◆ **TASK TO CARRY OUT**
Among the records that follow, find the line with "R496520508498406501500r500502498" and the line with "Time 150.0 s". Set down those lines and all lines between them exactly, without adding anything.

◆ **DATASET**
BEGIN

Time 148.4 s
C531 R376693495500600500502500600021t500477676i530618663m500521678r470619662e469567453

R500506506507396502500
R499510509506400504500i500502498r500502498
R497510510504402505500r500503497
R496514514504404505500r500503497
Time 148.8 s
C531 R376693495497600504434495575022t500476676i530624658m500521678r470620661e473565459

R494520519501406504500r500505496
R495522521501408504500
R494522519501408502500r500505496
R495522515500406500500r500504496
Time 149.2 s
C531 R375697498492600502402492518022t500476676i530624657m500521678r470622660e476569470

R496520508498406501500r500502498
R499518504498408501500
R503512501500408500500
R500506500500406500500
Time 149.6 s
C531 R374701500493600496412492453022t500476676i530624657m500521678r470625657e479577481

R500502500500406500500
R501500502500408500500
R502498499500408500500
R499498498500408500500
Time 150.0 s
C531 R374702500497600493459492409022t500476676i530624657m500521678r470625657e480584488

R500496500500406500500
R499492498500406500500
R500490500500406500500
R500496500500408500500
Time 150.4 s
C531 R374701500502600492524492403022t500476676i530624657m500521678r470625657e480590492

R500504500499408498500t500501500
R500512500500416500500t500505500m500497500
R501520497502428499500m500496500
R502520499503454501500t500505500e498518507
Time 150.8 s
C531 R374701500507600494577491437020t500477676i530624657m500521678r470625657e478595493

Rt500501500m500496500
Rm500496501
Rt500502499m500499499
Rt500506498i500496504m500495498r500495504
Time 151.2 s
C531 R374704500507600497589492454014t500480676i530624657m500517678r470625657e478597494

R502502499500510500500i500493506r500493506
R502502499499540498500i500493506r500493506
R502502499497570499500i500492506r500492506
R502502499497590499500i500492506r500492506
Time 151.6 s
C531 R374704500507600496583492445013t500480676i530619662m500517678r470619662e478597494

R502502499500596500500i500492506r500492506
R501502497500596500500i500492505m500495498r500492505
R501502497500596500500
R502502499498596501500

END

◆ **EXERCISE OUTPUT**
R496520508498406501500r500502498
R499518504498408501500
R503512501500408500500
R500506500500406500500
Time 149.6 s
C531 R374701500493600496412492453022t500476676i530624657m500521678r470625657e479577481

R500502500500406500500
R501500502500408500500
R502498499500408500500
R499498498500408500500
Time 150.0 s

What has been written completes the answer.